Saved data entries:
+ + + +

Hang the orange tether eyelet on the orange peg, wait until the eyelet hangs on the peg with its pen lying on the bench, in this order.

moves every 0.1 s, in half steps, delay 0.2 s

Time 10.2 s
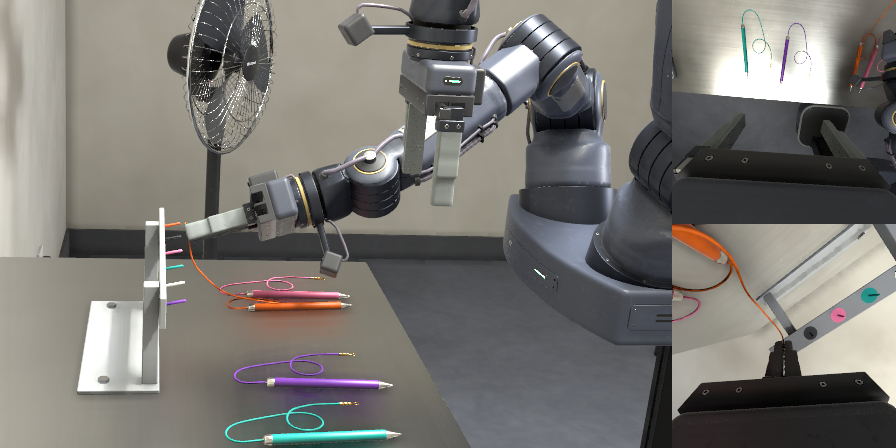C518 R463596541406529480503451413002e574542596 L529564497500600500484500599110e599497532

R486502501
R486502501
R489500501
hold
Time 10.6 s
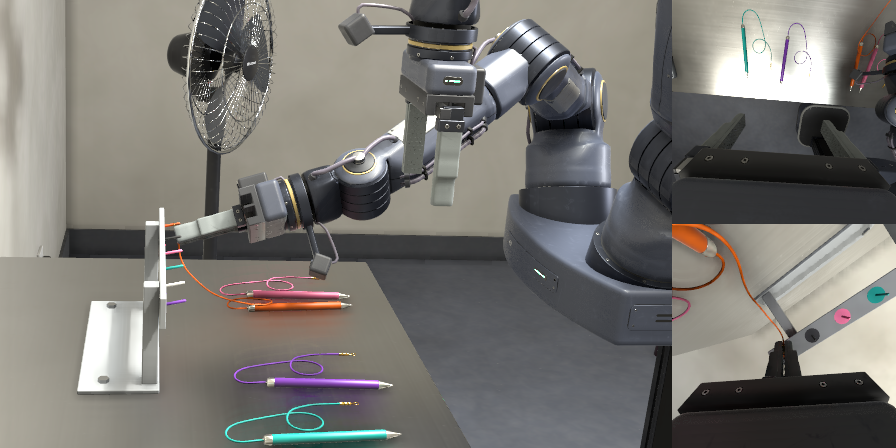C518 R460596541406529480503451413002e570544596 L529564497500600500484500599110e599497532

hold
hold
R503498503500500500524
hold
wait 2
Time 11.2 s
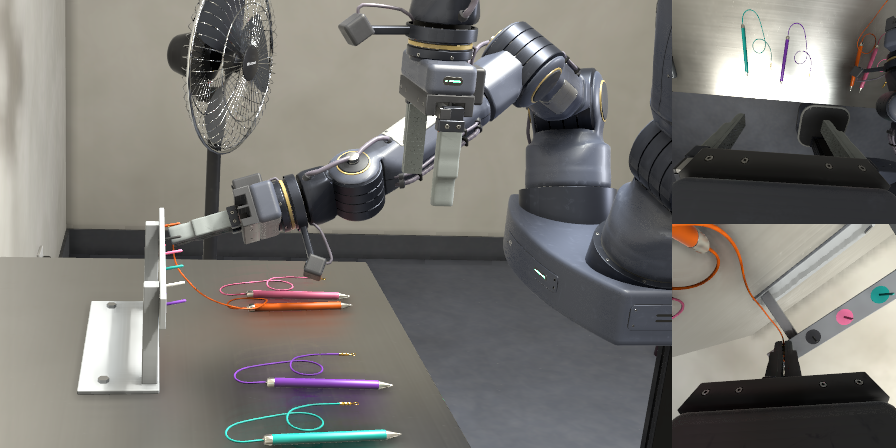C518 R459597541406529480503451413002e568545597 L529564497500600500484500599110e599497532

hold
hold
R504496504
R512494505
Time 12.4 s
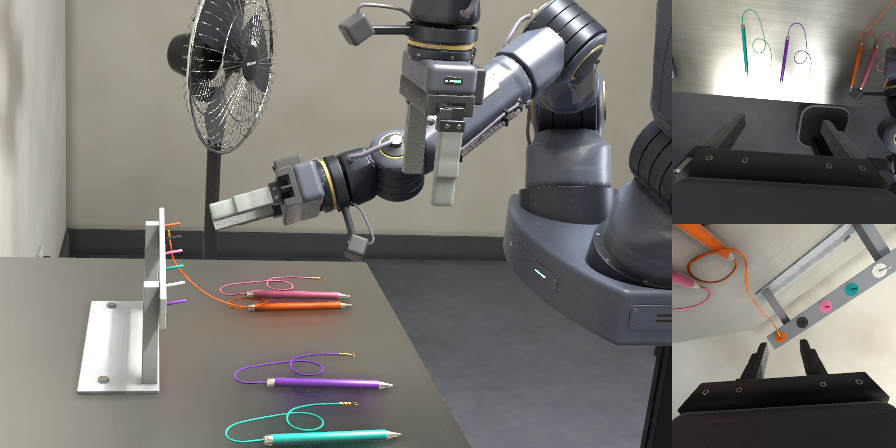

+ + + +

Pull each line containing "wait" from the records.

Hang the orange tether eyelet on the orange peg, wait until the eyelet hangs on the peg with its pen lying on the bench, in this order.
wait 2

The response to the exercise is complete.